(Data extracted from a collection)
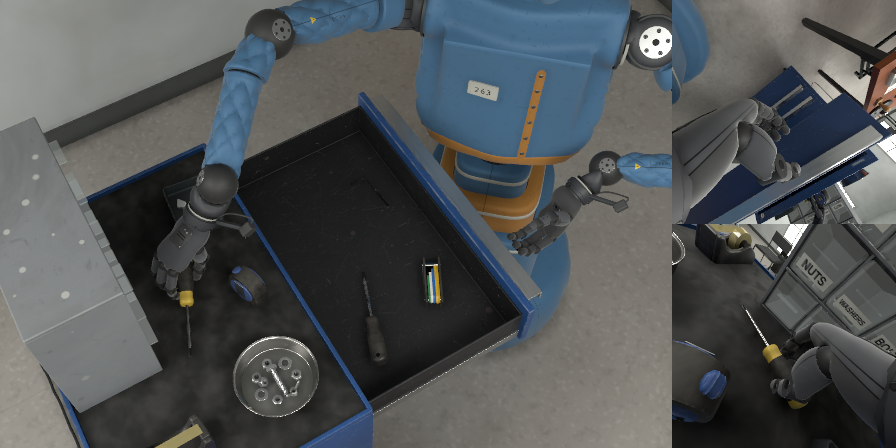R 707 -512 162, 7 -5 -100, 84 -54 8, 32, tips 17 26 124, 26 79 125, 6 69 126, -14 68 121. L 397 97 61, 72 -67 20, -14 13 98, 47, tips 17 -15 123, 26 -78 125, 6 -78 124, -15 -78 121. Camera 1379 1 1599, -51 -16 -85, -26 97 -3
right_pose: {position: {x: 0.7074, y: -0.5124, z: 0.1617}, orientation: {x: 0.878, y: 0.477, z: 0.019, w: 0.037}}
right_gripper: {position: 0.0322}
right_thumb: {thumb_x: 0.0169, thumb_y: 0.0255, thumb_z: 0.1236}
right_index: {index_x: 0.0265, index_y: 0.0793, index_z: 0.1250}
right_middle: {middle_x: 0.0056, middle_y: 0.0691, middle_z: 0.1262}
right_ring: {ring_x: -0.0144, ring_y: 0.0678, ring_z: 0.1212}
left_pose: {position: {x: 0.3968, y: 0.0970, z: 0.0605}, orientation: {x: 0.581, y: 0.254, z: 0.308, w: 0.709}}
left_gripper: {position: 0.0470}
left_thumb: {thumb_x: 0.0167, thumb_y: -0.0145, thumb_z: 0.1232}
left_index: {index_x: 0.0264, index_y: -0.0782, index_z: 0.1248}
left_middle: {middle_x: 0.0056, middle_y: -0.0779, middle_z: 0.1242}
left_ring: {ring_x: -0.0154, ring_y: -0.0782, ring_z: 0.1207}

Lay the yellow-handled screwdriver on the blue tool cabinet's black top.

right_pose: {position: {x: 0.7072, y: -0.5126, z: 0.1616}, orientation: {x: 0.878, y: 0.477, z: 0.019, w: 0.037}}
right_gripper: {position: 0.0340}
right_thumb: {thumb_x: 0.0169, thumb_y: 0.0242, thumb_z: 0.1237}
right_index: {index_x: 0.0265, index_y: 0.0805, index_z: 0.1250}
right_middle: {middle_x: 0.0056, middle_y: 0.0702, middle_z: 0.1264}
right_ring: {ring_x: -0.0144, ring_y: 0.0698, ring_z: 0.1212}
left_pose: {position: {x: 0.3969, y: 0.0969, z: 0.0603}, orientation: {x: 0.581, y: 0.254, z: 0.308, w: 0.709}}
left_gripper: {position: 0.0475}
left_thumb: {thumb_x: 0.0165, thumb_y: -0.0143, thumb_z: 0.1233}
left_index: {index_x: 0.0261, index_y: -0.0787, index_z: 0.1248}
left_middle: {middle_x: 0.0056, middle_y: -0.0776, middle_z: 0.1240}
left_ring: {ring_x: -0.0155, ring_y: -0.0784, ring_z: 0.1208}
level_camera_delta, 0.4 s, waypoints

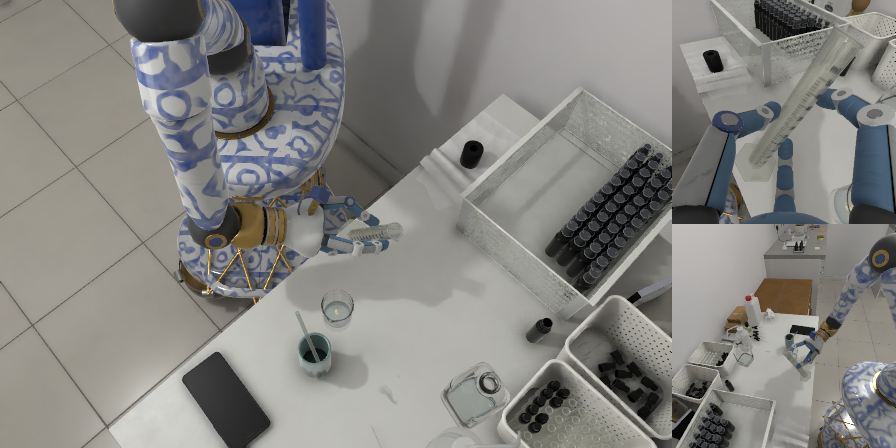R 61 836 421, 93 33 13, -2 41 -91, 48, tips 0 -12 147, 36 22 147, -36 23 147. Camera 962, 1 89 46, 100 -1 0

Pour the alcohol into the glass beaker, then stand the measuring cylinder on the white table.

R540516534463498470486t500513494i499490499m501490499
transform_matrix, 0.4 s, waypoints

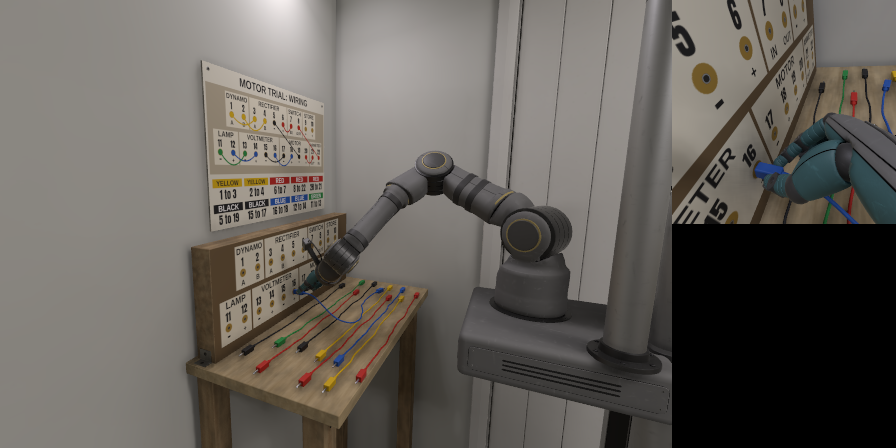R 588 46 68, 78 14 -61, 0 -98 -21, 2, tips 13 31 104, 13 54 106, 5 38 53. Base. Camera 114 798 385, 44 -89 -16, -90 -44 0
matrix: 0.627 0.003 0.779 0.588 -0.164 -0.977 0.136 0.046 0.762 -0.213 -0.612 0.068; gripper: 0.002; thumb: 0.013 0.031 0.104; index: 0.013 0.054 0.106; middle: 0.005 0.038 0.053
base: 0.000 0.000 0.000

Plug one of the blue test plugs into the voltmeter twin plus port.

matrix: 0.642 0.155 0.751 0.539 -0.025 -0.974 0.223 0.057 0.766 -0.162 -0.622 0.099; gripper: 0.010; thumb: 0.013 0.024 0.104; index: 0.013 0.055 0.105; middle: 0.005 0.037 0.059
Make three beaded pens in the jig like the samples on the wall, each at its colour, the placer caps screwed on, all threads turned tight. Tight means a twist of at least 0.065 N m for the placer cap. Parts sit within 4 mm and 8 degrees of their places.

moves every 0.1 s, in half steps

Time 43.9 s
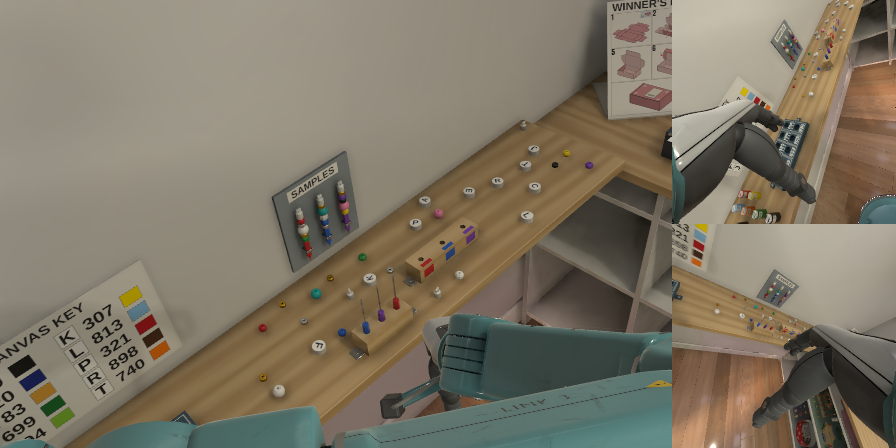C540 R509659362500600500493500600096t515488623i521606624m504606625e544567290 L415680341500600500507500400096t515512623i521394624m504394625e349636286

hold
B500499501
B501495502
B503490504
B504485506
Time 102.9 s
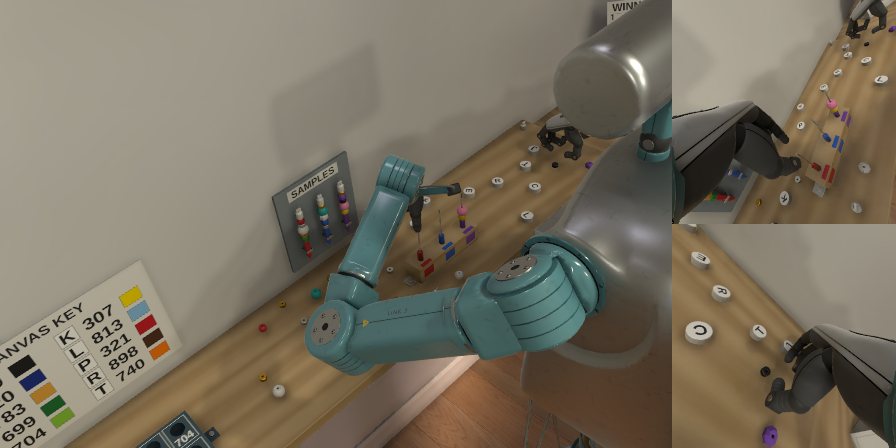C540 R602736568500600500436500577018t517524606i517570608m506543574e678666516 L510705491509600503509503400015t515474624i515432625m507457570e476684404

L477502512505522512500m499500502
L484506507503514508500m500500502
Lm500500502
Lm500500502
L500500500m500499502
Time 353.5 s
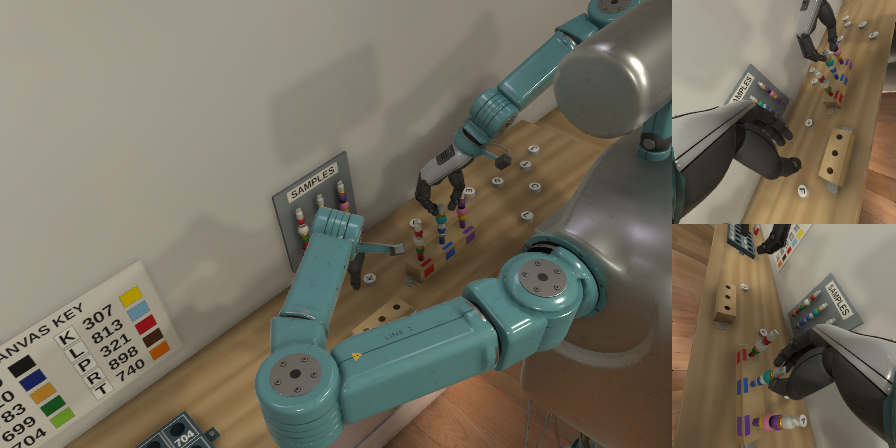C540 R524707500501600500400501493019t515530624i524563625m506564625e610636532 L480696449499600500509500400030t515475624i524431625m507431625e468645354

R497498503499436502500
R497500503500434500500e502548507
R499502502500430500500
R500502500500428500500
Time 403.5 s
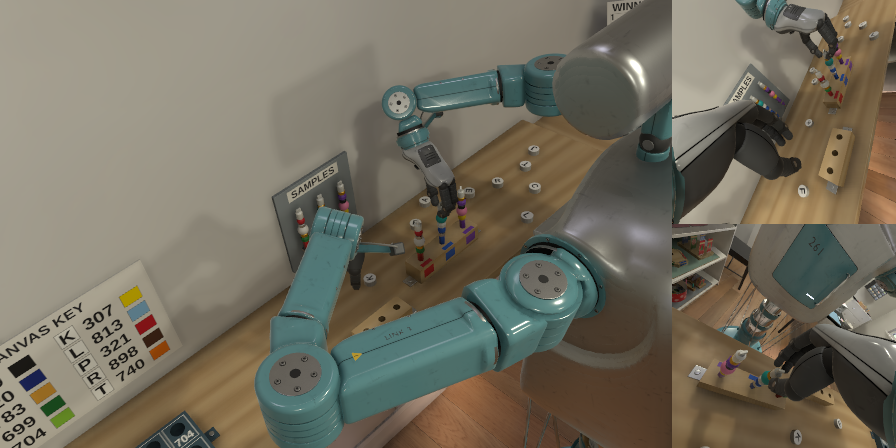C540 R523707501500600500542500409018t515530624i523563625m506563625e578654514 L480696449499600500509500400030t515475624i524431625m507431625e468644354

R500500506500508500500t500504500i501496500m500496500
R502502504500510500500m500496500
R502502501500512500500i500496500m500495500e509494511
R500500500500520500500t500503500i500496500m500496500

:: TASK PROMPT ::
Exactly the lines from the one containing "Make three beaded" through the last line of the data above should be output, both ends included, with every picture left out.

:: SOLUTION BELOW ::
Make three beaded pens in the jig like the samples on the wall, each at its colour, the placer caps screwed on, all threads turned tight. Tight means a twist of at least 0.065 N m for the placer cap. Parts sit within 4 mm and 8 degrees of their places.

moves every 0.1 s, in half steps

Time 43.9 s
C540 R509659362500600500493500600096t515488623i521606624m504606625e544567290 L415680341500600500507500400096t515512623i521394624m504394625e349636286

hold
B500499501
B501495502
B503490504
B504485506
Time 102.9 s
C540 R602736568500600500436500577018t517524606i517570608m506543574e678666516 L510705491509600503509503400015t515474624i515432625m507457570e476684404

L477502512505522512500m499500502
L484506507503514508500m500500502
Lm500500502
Lm500500502
L500500500m500499502
Time 353.5 s
C540 R524707500501600500400501493019t515530624i524563625m506564625e610636532 L480696449499600500509500400030t515475624i524431625m507431625e468645354

R497498503499436502500
R497500503500434500500e502548507
R499502502500430500500
R500502500500428500500
Time 403.5 s
C540 R523707501500600500542500409018t515530624i523563625m506563625e578654514 L480696449499600500509500400030t515475624i524431625m507431625e468644354

R500500506500508500500t500504500i501496500m500496500
R502502504500510500500m500496500
R502502501500512500500i500496500m500495500e509494511
R500500500500520500500t500503500i500496500m500496500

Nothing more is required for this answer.